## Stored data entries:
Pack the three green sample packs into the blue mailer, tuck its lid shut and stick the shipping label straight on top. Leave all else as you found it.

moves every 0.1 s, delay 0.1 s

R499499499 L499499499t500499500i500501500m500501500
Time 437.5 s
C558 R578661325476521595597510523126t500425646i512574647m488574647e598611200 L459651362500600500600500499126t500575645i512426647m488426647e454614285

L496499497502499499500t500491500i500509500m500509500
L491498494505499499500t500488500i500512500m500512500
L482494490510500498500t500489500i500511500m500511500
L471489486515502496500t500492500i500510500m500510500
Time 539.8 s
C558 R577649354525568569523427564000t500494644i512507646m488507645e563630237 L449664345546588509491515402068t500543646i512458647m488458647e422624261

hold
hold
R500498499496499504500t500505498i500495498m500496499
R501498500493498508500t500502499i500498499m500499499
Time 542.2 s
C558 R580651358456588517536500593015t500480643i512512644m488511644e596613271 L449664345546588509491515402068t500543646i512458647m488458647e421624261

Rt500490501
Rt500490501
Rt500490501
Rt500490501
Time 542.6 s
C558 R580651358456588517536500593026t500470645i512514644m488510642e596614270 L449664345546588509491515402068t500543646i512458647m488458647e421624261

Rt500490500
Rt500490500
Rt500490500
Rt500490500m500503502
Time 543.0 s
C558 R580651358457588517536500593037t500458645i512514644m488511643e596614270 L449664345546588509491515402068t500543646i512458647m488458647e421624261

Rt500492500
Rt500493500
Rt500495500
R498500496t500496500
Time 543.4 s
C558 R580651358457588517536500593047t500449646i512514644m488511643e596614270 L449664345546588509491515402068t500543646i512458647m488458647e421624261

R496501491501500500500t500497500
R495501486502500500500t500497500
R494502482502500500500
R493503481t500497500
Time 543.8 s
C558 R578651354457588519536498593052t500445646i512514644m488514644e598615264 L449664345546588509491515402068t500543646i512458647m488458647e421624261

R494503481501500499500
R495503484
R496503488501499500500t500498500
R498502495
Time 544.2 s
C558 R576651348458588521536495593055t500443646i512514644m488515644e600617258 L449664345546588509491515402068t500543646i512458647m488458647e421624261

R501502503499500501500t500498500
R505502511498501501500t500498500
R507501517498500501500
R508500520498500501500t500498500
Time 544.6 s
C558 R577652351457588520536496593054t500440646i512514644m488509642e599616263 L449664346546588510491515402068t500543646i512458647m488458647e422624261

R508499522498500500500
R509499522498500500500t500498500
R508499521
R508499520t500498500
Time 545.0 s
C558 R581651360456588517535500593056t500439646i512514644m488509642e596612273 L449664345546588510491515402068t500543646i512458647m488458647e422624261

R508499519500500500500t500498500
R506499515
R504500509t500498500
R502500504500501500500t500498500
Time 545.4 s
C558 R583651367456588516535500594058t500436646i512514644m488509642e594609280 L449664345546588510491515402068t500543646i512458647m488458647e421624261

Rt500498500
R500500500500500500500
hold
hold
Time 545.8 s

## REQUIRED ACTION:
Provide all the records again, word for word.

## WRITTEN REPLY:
Pack the three green sample packs into the blue mailer, tuck its lid shut and stick the shipping label straight on top. Leave all else as you found it.

moves every 0.1 s, delay 0.1 s

R499499499 L499499499t500499500i500501500m500501500
Time 437.5 s
C558 R578661325476521595597510523126t500425646i512574647m488574647e598611200 L459651362500600500600500499126t500575645i512426647m488426647e454614285

L496499497502499499500t500491500i500509500m500509500
L491498494505499499500t500488500i500512500m500512500
L482494490510500498500t500489500i500511500m500511500
L471489486515502496500t500492500i500510500m500510500
Time 539.8 s
C558 R577649354525568569523427564000t500494644i512507646m488507645e563630237 L449664345546588509491515402068t500543646i512458647m488458647e422624261

hold
hold
R500498499496499504500t500505498i500495498m500496499
R501498500493498508500t500502499i500498499m500499499
Time 542.2 s
C558 R580651358456588517536500593015t500480643i512512644m488511644e596613271 L449664345546588509491515402068t500543646i512458647m488458647e421624261

Rt500490501
Rt500490501
Rt500490501
Rt500490501
Time 542.6 s
C558 R580651358456588517536500593026t500470645i512514644m488510642e596614270 L449664345546588509491515402068t500543646i512458647m488458647e421624261

Rt500490500
Rt500490500
Rt500490500
Rt500490500m500503502
Time 543.0 s
C558 R580651358457588517536500593037t500458645i512514644m488511643e596614270 L449664345546588509491515402068t500543646i512458647m488458647e421624261

Rt500492500
Rt500493500
Rt500495500
R498500496t500496500
Time 543.4 s
C558 R580651358457588517536500593047t500449646i512514644m488511643e596614270 L449664345546588509491515402068t500543646i512458647m488458647e421624261

R496501491501500500500t500497500
R495501486502500500500t500497500
R494502482502500500500
R493503481t500497500
Time 543.8 s
C558 R578651354457588519536498593052t500445646i512514644m488514644e598615264 L449664345546588509491515402068t500543646i512458647m488458647e421624261

R494503481501500499500
R495503484
R496503488501499500500t500498500
R498502495
Time 544.2 s
C558 R576651348458588521536495593055t500443646i512514644m488515644e600617258 L449664345546588509491515402068t500543646i512458647m488458647e421624261

R501502503499500501500t500498500
R505502511498501501500t500498500
R507501517498500501500
R508500520498500501500t500498500
Time 544.6 s
C558 R577652351457588520536496593054t500440646i512514644m488509642e599616263 L449664346546588510491515402068t500543646i512458647m488458647e422624261

R508499522498500500500
R509499522498500500500t500498500
R508499521
R508499520t500498500
Time 545.0 s
C558 R581651360456588517535500593056t500439646i512514644m488509642e596612273 L449664345546588510491515402068t500543646i512458647m488458647e422624261

R508499519500500500500t500498500
R506499515
R504500509t500498500
R502500504500501500500t500498500
Time 545.4 s
C558 R583651367456588516535500594058t500436646i512514644m488509642e594609280 L449664345546588510491515402068t500543646i512458647m488458647e421624261

Rt500498500
R500500500500500500500
hold
hold
Time 545.8 s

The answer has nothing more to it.